Session Abstract – PMWC 2019 Silicon Valley
Session Synopsis: Over the past decade, the oncology community has witnessed major advances in the understanding of cancer biology and major breakthroughs in several different therapeutic areas, from solid tumors to hematological malignancies. As knowledge evolves and new targets emerge, clinical and translational research need to adapt to a rapidly changing environment to effectively translate novel concepts into sustainable and accessible therapeutic options for cancer patients. Clinical trial design in immuno-oncology, biomarker-oriented drug development paths, statistical design and endpoint selection, challenges in the design and conduct of personalized medicine clinical trials, risk-based monitoring, financing and reimbursement, as well as best operational practices are all crucial for success.
Session Chair Profile
M.D., Vice President of Early Phase Development and Immuno-oncology, Eli Lilly and Company
Biography
Kimberly Blackwell is the Vice President of Early Phase Development and Immuno-oncology at Lilly Oncology. A graduate of Mayo Clinic Medical School, Dr. Blackwell was Professor of Medicine and Assistant Professor of Radiation Oncology at Duke University Medical Center. She has played a major role in developing therapies that represent revolutionary non-chemotherapy based approaches for treating breast cancer. Her clinical and research interests include various topics in breast cancer including endocrine therapy, novel HER2 therapies, breast cancer vaccines, and other experimental therapeutics. She has studied and served as the principal investigator on studies that led to regulatory approval of four cancer agents, including the first biosimilar treatment for cancer in the United States. Due to her leadership, she has received numerous awards, including the Duke University Distinguished Alumni in 2015 and TIME Magazine’s 100 Most Influential People in the World in 2013. Additionally, Dr. Blackwell is a recipient of the Young Investigator Award in breast cancer from the National Cancer Institute Specialized Program of Research Excellence and the Joseph Greenfield Award for Mentorship of Clinical Research.
Speaker Profile
Ph.D., Vice President, Translational Medicine and Regulatory Affairs, Parker Institute for Cancer Immunotherapy
Biography
Theresa LaVallee has over 25 years of research and industry experience with a broad knowledge in the discovery and development of drug candidates. Theresa is Vice President, Translational Medicine and Regulatory Affairs at the Parker Institute for Cancer Immunotherapy and previously served as Senior Vice President, Celldex Therapeutics and Kolltan Pharmaceuticals. She also was Senior Director Translational Medicine at MedImmune and EntreMed. In these roles, she has advanced drugs in oncology, immunology and inflammatory diseases from discovery through late state development. Theresa has a depth of expertise in Translational Medicine enabling science driven development decisions and implementing effective use of biomarker assays in clinical studies.

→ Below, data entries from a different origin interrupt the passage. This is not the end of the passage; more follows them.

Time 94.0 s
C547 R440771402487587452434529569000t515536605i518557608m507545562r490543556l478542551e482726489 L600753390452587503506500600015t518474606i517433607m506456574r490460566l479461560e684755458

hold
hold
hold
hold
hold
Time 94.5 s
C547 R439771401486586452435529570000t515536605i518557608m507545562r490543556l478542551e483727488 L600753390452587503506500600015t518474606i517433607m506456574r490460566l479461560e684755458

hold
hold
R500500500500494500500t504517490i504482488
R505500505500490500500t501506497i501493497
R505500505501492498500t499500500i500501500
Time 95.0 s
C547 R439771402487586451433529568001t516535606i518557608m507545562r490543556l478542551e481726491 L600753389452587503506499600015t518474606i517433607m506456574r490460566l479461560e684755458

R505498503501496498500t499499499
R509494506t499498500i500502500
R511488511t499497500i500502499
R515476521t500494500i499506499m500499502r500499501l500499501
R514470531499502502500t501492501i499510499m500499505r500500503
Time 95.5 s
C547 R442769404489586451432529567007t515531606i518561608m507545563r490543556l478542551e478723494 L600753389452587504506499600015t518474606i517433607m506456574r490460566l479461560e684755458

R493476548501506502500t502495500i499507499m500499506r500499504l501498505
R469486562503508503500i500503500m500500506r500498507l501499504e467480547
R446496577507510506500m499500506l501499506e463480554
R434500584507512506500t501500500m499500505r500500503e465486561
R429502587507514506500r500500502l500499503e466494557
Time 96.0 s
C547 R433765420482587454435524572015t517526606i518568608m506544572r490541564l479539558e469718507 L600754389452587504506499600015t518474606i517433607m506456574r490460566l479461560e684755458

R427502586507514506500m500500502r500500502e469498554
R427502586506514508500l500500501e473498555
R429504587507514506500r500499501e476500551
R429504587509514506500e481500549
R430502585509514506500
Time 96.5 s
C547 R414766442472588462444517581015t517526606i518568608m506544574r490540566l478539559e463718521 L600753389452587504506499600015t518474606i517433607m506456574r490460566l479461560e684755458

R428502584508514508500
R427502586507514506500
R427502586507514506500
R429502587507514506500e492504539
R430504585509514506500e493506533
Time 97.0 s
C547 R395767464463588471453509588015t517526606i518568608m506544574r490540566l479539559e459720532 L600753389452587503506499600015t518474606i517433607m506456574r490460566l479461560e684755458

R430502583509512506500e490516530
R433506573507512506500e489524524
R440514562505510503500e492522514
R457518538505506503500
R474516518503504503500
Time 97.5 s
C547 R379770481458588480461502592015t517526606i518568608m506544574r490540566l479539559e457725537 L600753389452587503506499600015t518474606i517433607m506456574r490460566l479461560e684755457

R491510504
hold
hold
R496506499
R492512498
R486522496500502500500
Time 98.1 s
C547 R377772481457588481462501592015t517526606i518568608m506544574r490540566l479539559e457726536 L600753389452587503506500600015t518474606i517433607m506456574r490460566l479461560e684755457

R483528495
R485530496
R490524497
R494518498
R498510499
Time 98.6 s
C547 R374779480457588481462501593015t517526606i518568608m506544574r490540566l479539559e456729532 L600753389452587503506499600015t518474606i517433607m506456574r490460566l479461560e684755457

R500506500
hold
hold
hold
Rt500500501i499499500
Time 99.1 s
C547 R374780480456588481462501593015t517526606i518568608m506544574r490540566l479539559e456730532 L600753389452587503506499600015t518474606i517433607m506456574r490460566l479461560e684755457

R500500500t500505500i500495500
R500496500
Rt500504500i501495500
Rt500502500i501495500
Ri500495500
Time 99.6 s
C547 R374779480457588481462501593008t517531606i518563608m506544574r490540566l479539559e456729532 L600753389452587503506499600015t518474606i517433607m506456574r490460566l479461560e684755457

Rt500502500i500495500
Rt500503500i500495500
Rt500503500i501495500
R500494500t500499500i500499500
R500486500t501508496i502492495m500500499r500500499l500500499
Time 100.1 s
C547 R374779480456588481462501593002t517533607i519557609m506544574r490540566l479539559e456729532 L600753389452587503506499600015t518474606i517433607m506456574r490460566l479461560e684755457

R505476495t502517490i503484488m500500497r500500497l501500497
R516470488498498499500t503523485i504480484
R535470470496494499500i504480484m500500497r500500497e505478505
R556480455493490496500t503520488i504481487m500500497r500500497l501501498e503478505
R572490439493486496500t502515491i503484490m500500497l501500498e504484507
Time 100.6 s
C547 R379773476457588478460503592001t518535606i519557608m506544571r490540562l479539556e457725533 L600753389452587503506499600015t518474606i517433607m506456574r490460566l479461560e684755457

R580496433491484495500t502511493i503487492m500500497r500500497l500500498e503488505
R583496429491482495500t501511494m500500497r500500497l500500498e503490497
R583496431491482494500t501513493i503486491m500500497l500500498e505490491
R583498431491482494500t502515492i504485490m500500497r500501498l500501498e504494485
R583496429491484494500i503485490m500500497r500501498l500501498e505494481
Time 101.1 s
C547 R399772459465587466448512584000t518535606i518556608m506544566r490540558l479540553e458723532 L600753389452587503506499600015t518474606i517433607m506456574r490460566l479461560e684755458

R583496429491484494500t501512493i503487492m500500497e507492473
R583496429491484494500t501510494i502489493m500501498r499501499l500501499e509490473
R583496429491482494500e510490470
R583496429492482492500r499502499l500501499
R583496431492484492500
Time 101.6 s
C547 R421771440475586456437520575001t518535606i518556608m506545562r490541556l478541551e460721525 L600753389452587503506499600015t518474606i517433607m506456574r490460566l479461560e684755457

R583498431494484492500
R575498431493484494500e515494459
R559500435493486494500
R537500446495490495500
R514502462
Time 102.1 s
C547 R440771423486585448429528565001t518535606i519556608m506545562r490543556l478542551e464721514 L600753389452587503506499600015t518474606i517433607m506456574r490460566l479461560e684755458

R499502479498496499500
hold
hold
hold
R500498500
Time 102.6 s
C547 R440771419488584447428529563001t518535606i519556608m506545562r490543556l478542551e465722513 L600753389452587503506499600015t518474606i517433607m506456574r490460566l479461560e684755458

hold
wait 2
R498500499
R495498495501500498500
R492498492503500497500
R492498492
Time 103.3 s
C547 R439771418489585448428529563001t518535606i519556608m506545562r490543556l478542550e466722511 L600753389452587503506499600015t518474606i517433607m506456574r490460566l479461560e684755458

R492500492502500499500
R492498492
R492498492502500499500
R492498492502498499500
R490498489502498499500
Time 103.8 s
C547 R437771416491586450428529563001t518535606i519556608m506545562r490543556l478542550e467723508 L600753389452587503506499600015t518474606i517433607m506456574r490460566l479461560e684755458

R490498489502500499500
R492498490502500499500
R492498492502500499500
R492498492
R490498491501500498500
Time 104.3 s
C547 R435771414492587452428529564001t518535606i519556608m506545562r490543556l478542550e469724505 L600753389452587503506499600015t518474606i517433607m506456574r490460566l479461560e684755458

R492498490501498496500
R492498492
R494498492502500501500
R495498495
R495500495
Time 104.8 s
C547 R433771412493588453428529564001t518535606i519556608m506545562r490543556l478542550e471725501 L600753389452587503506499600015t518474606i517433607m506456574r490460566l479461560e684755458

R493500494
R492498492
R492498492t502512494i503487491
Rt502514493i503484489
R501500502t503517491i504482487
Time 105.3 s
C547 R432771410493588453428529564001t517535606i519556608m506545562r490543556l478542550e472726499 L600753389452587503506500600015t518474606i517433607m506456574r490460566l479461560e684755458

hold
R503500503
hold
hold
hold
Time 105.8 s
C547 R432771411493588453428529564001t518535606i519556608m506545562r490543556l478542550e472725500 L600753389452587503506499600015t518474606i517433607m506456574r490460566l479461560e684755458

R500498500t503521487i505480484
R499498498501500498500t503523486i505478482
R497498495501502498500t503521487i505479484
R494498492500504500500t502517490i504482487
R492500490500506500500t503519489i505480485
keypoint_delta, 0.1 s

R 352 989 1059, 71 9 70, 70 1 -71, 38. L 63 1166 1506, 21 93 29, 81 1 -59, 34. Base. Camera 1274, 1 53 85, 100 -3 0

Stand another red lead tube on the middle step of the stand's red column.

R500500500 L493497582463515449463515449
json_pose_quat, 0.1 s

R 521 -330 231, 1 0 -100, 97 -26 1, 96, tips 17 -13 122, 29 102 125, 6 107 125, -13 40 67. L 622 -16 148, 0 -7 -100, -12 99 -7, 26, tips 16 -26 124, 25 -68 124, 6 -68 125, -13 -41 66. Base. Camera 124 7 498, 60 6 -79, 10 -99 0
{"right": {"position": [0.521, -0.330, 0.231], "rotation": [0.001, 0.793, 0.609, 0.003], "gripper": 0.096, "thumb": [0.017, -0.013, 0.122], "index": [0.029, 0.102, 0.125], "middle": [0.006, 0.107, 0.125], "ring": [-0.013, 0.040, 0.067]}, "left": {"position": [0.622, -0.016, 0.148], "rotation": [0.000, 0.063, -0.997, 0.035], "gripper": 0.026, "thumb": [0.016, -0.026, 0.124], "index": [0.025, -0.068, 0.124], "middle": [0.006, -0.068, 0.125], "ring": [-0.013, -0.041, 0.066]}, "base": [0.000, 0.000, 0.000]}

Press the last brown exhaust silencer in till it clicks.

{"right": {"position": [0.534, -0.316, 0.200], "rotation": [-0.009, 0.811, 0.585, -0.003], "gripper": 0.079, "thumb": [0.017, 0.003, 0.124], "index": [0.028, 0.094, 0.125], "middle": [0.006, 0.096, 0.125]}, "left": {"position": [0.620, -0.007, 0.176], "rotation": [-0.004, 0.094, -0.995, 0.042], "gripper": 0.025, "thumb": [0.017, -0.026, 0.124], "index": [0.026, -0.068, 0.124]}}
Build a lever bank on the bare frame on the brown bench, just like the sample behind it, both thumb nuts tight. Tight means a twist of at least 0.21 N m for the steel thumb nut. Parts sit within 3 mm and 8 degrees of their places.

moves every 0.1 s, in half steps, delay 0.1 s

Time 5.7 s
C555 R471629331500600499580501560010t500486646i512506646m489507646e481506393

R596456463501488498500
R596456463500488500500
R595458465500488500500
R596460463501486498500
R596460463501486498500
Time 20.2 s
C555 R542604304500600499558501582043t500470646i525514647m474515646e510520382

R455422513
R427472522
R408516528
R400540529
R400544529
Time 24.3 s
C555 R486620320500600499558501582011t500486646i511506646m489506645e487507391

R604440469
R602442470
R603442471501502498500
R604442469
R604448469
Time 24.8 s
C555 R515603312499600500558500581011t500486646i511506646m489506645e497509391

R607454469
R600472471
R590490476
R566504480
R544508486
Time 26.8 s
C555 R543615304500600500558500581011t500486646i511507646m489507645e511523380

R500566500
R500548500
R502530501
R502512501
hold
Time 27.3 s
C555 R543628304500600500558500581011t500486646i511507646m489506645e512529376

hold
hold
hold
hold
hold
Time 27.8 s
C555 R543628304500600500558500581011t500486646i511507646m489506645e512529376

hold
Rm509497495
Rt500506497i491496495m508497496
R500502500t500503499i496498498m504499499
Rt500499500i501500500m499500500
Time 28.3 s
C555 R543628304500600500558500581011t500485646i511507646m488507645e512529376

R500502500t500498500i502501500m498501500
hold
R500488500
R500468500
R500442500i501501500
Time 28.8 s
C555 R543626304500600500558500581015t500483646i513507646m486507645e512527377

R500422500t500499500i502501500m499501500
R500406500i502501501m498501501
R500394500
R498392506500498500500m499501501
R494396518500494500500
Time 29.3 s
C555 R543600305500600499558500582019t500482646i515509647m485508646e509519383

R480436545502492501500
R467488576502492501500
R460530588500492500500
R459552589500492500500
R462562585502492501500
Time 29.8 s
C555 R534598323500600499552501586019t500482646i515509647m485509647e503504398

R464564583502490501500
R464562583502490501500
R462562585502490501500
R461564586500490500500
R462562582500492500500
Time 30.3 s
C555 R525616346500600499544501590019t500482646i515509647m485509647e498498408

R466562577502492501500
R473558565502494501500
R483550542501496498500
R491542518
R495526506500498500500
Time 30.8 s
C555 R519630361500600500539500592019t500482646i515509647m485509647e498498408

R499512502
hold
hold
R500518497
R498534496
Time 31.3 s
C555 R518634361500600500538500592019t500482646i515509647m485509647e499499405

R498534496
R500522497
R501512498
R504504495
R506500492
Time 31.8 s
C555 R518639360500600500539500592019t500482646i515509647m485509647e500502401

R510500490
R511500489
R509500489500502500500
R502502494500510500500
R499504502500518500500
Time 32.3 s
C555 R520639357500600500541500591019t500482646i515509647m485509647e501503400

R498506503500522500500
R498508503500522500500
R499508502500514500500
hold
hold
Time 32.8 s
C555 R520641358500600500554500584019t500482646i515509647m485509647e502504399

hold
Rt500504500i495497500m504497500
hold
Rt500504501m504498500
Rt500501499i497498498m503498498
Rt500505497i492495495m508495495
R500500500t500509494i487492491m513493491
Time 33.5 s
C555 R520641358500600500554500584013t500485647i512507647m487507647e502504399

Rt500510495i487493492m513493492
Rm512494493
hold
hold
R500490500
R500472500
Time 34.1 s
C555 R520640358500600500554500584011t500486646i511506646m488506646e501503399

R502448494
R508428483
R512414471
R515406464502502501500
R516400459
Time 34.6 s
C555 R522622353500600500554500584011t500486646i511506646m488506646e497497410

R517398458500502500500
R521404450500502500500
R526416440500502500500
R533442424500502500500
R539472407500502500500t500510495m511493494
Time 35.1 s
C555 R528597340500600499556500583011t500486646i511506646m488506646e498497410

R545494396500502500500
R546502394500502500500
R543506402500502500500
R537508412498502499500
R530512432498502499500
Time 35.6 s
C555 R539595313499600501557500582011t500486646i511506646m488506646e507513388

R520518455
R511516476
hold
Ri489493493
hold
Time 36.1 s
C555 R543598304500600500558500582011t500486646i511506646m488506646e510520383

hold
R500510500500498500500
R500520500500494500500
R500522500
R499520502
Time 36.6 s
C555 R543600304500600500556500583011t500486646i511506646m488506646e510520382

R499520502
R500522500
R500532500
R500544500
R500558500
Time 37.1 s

She is author or co-author of more than 50 publications and abstracts with a focus on Translational Medicine approaches in clinical development. She received her Ph.D. degree from University of California, Los Angeles and her B.A. degree from the University of California, Santa Barbara.
Speaker Profile
JR., M.D., Professor, Division Chief, Stanford University Medical Center
Biography
Dr. George W. Sledge, Jr., M.D. is Professor and Chief of Medical Oncology at Stanford University Medical Center. Dr. Sledge served as a Ballve-Lantero Professor of Oncology of Medicine and Pathology of Indiana University School of Medicine. He served as Co-Director of the breast cancer program at the Indiana University Cancer Center, where he was a Professor of Medicine and Pathology at the Indiana University Simon Cancer Center. Dr. Sledge specializes in the study and treatment of breast cancer and directed the first large, nationwide study on the use of paclitaxel to treat advanced breast cancer. His recent research focuses on novel biologic treatments for breast cancer. He served as a Professor of Indiana University Cancer Center Breast Cancer Program. He has also served as the chair of ASCO’s Education Committee, as a member of the Department of Defense Breast Cancer Research Program’s Integration Panel, as a member of the Food and Drug Administration’s Oncology Drug Advisory Committee (ODAC), and as a member of the External Advisory Committee for The Cancer Genome Atlas (TCGA) project. Dr. Sledge was awarded the Hope Funds for Cancer Research 2013 Award of ‘Excellence for Medicine’. He holds a B.A. from the University of Wisconsin and an M.D. from Tulane University.